Aliyun open source general meaning multimodal vision model Qwen-VL, which is known as "far exceeding the performance of general models of the same scale" 04/28 Update SLTechnology News&Howtos

Aliyun open source general meaning multimodal vision model Qwen-VL, which is known as "far exceeding the performance of general models of the same scale"

2025-04-28 Update From: SLTechnology News&Howtos shulou NAV: SLTechnology News&Howtos > IT Information >

Shulou(Shulou.com)11/24 Report--

Thanks to CTOnews.com netizens West window past, South China Daniel Wu's clue delivery! CTOnews.com August 25 news, Aliyun today launched a large-scale visual language model Qwen-VL, which is now open source in ModeScope. CTOnews.com reported earlier that Aliyun has previously opened up general 7 billion parameter model Qwen-7B and dialogue model Qwen-7B-Chat.

It is reported that Qwen-VL is a visual language (Vision Language,VL) model that supports Chinese, English and other languages. Compared with the previous VL model, it not only has the basic ability of picture and text recognition, description, question answering and dialogue, but also adds visual positioning, image Chinese character understanding and other capabilities.

▲ Image Source ArXiv thesis Qwen-VL uses Qwen-7B as the base language model, and introduces a visual encoder into the model architecture to make the model support visual signal input. The model supports image input resolution of 448. Previously, open source LVLM models usually only support 224 resolution.

Officials say the model can be used in scenarios such as knowledge question answering, image title generation, image question answering, document question answering, fine-grained visual positioning, etc., in the mainstream multimodal task evaluation and multimodal chat ability evaluation. The performance of the general model is much higher than that of the general model of the same scale.

▲ source modelscope in addition, on the basis of Qwen-VL, Tongyi Qianwen team uses the alignment mechanism to create a LLM-based visual AI assistant Qwen-VL-Chat, which allows developers to quickly build dialogue applications with multimodal capabilities.
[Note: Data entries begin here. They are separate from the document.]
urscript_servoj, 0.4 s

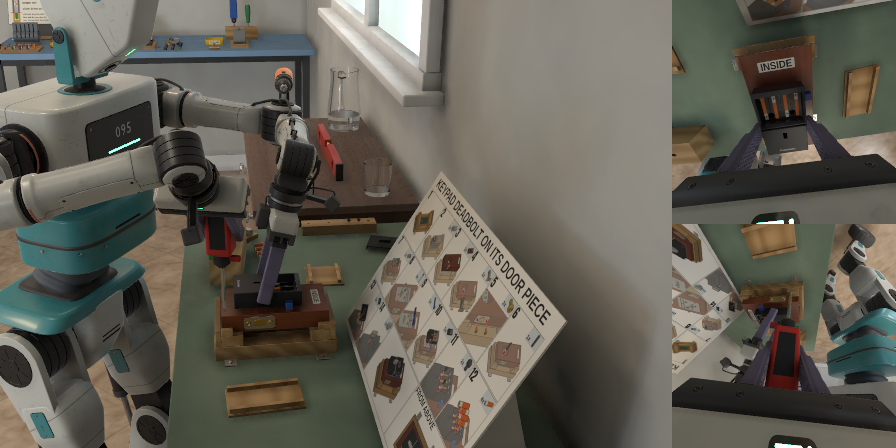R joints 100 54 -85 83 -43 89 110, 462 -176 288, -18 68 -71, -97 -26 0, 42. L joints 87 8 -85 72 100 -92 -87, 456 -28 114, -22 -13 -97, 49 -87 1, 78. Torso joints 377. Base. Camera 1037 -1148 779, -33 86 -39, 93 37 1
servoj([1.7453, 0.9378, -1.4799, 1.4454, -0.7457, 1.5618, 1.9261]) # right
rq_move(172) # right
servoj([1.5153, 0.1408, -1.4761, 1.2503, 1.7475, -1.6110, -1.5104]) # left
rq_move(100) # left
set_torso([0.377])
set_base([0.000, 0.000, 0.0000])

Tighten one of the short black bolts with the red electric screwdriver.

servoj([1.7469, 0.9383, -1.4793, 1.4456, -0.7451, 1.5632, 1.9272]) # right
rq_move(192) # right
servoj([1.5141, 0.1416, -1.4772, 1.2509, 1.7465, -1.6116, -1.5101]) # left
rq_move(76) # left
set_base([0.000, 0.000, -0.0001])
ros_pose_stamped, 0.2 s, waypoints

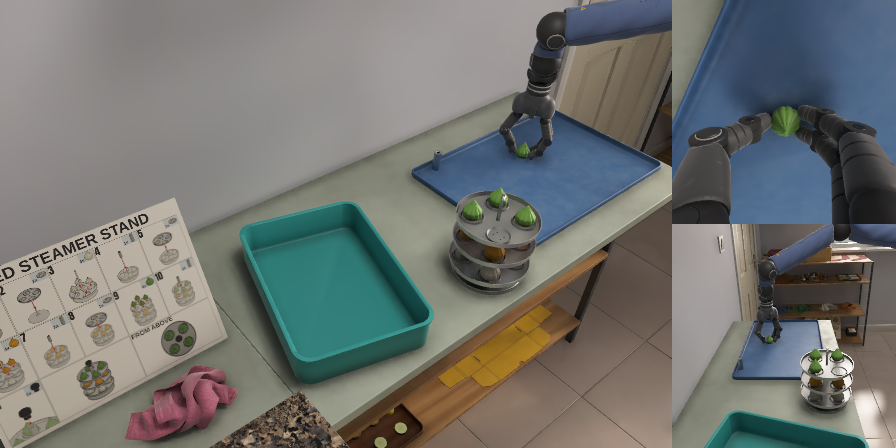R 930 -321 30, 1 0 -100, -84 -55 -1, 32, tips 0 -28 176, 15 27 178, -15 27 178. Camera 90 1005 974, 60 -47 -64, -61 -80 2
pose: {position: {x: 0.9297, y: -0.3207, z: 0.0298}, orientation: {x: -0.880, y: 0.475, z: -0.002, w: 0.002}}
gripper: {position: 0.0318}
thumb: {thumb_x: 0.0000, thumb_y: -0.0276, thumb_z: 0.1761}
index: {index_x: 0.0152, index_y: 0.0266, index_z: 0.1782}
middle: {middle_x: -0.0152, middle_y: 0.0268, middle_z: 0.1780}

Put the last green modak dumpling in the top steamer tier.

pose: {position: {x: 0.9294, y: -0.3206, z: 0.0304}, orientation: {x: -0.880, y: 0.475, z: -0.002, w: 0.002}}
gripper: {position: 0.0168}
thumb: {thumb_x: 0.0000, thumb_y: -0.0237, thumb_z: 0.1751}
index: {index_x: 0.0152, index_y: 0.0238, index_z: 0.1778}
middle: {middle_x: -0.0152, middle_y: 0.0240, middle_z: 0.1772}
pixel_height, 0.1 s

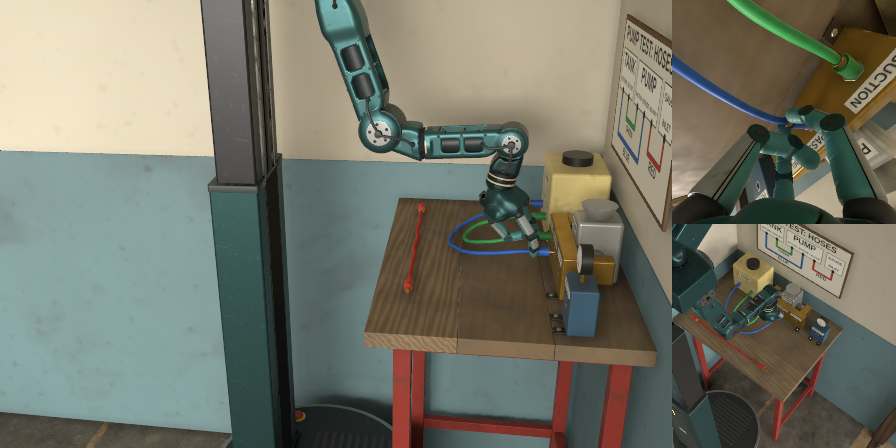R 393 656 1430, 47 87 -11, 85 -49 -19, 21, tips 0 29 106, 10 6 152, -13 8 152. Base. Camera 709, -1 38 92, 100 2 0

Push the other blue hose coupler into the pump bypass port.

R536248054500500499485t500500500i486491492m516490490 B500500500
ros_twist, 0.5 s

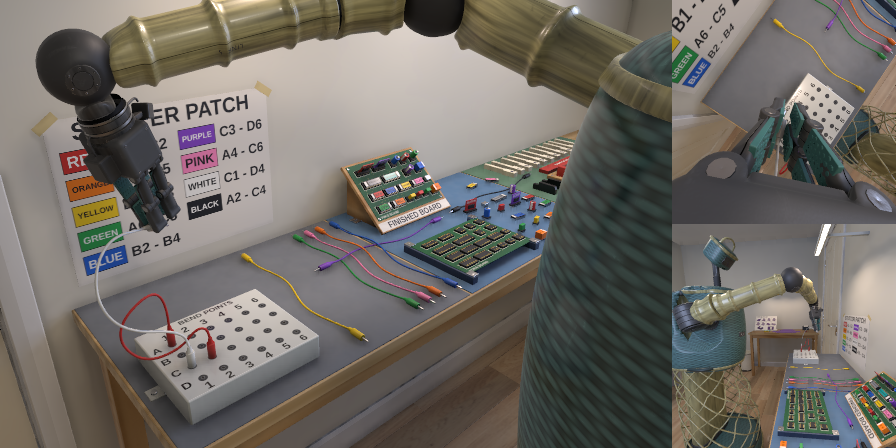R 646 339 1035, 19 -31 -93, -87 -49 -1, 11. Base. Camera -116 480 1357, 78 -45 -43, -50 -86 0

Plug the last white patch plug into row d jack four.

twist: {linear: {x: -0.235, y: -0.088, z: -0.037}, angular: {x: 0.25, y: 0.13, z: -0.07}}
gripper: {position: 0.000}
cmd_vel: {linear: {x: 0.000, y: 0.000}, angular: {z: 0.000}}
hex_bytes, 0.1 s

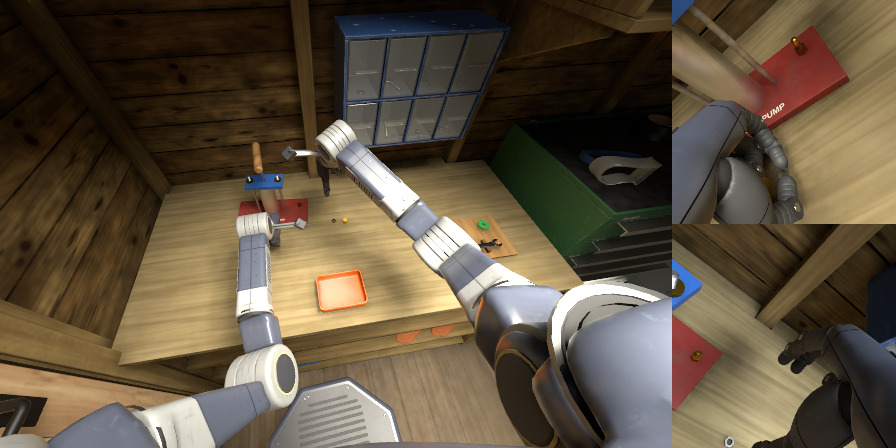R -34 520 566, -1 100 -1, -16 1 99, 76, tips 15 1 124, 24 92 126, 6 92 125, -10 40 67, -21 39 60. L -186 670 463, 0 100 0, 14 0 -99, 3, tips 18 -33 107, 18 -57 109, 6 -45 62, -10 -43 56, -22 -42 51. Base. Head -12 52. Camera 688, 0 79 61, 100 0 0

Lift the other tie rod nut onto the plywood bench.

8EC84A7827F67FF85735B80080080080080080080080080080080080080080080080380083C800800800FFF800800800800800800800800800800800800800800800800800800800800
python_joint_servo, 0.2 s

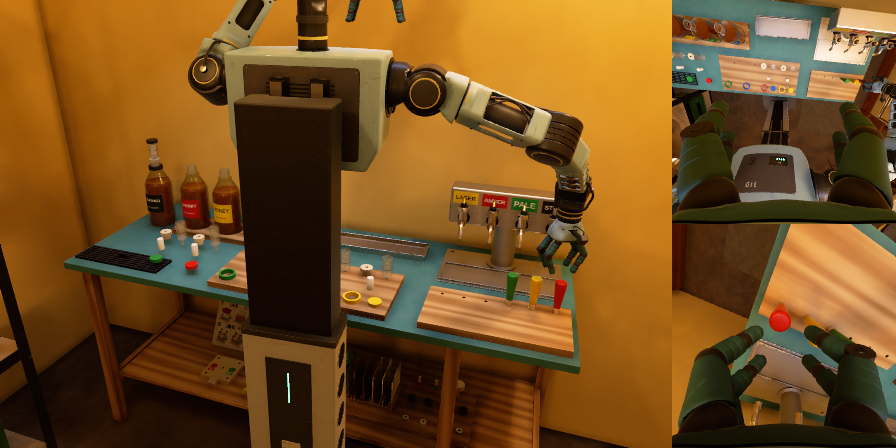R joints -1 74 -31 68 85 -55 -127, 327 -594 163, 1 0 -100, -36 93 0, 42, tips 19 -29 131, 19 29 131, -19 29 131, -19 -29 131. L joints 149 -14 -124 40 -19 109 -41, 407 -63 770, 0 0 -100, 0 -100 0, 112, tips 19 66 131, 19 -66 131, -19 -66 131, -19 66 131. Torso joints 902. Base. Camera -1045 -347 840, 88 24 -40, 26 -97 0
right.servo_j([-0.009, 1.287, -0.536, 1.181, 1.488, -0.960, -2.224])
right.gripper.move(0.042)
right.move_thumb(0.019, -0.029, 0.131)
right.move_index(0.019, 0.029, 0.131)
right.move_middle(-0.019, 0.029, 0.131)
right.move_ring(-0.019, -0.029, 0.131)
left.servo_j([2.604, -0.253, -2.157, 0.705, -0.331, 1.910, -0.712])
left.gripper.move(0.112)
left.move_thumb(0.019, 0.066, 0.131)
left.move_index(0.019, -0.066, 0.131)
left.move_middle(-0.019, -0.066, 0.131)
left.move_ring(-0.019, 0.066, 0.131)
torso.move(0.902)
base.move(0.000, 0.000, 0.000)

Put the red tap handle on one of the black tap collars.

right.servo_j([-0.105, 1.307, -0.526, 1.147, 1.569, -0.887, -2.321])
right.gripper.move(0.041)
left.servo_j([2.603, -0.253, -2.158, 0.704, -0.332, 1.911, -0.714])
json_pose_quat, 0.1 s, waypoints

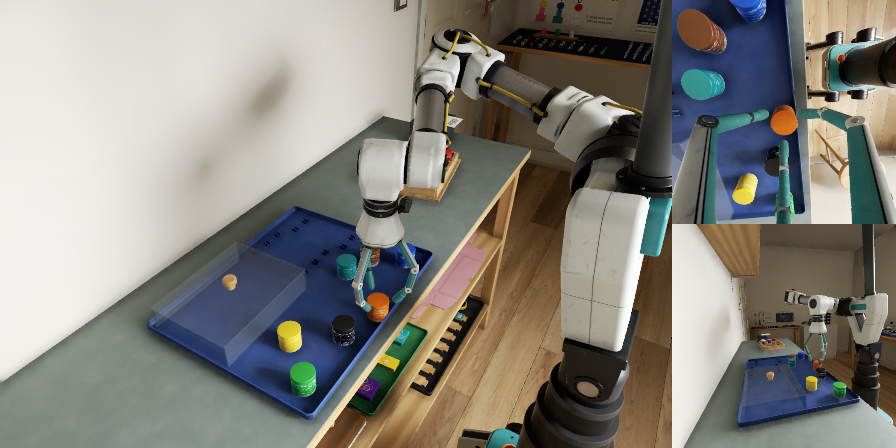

Tongyi Qianwen team also said that in order to test the multimodal dialogue ability of the model, they constructed a set of test suite "touchstone" based on GPT-4 scoring mechanism, and compared Qwen-VL-Chat with other models. Qwen-VL-Chat achieved the best results of open source LVLM in both Chinese and English alignment tests.

▲ diagram source modelscope

Welcome to subscribe "Shulou Technology Information " to get latest news, interesting things and hot topics in the IT industry, and controls the hottest and latest Internet news, technology news and IT industry trends.

*The comments in the above article only represent the author's personal views and do not represent the views and positions of this website. If you have more insights, please feel free to contribute and share.